Search code examples
entity-frameworkdatabase-migrationexcept

Bad performance with except too large in Entity Framework


I have to do a migration from one database(O) to another of certain data that is not in the final database(D), one of the problem is that the databasee's tables has differents names in fields. I was trying to do getting the data that is not in D database with:

var dtOrigin = from o in genEntitCeres.X.AsNoTracking() select o;
var dtDestiny = from d in genEntitAgp.X.AsNoTracking() select d;

var rowsMatch = from tOrigin in dtOrigin.AsEnumerable()
                    join tDestiny in dtDestiny.AsEnumerable()
                        on new { tOrigin.a, tOrigin.b} equals
                        new { tDestiny.a, tDestiny.b}
                    select tOrigin;

var rowsNotMatch = (from tOrigin in dtOrigin.AsEnumerable()
                    where !rowsMatch.Contains(tOrigin)
                    select tOrigin);

When I tried to do a for each or rowsNotMatch.Count(), it takes too long time...
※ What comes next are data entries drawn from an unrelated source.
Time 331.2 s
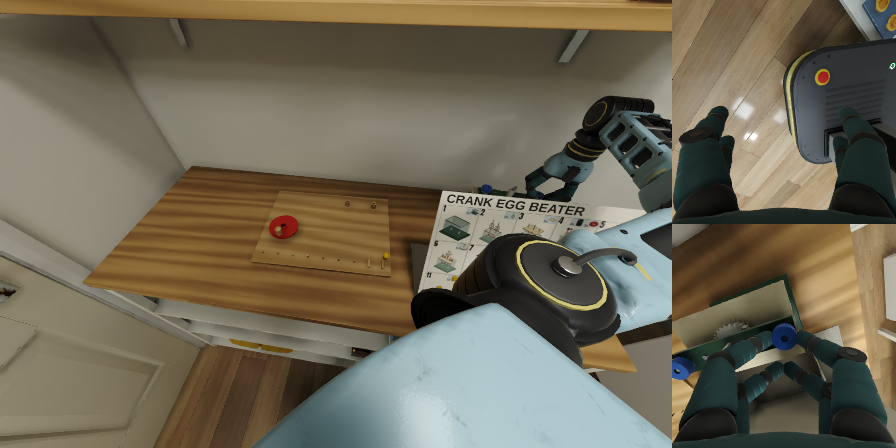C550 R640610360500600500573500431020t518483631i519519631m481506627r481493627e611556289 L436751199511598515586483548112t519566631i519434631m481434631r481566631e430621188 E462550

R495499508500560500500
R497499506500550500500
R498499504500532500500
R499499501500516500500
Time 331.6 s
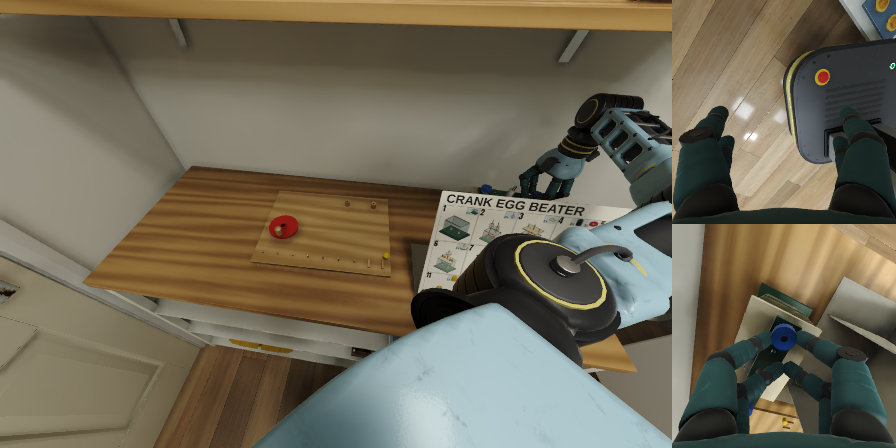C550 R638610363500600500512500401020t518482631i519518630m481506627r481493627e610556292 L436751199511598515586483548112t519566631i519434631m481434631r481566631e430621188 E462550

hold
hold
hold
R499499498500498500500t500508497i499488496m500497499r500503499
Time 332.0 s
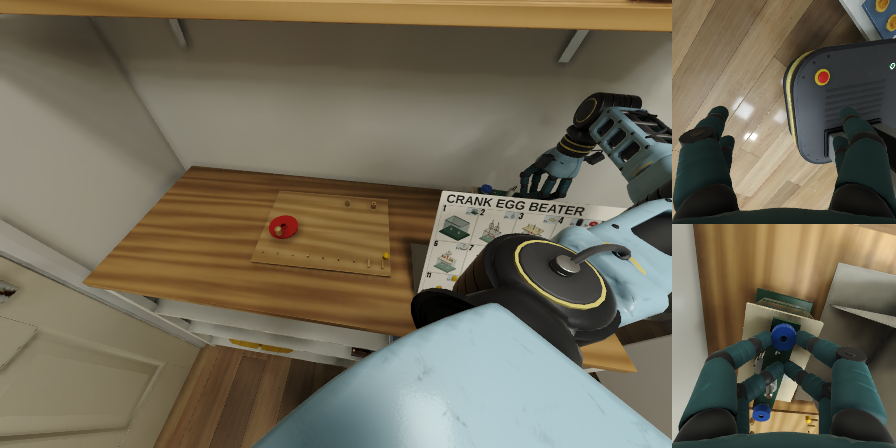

My solution was doing with SqlQuery from a query getting the dismatch rows (more less 5 seconds, depends on siz of data mismatch). But I would like to know if there is another way with EF, like my code but that is not getting freeze.


Solution

  • This looks like you are opening 2 tables in 2 different dbContexts, want to compare 2 tables based on 2 columns in each table, find the rows in original table that don't have a match. Using EF to do something like this would not be my recommendation. It would be far better to do this at the database /w temp tables. By doing the .AsEnumerable() of each table you are loading the entire contents of those tables into memory.

    If you must do something like this in code: I'd consider something like:

    var destinationMatches = genEntitAgp.X.AsNoTracking()
      .Select(x=> new { x.id, x.a, x.b })
      .ToList();
    

    If this destination table is expected to be large, then you should perform this in pages of 1000 or so using .Skip() and .Take().

    The next step would be to insert all rows into a buffer table in the origin DB. The buffer table holds the PK of the destination row, and the criteria to match on.

    public class TempX
    {
      public int Id { get; set; }
      public string a { get; set; }
      public string b { get; set; }
    }
    

    I'd recommend a separate DBContext for this rather than the Origin one, to initialize without change tracking, and clear out any records initially in the TempX table. If you're inserting > 1000 rows you want to do this in batches of 1000, saveChanges, then dispose and re-create the context with each batch to keep the operations fast. The origin dbContext will need to know about TempX as well, just not for the population.

    Once the records are in the tempX table on the source schema:

    var entities = genEntitCeres.X.AsNoTracking()
      .Where(x => !genEntitCeres.TempX.AsNoTracking().Any(tx=>tx.a == x.a && tx.b == x.b)).ToList();
    

    Again if there are expected to be a lot of non-matches, then rather than the .ToList() use a .Skip() and .Take() approach.

    If this is something that could possibly be run more than once on a given database then I'd consider also hopefully having something like a CreatedAt/ModifiedAt dateTime value that I could use to filter on for both the Origin and Destination databases. I.e. record last run DateTime, then filter rows from both queries based on > LastRunDate to reduce the # of rows pulled and compared.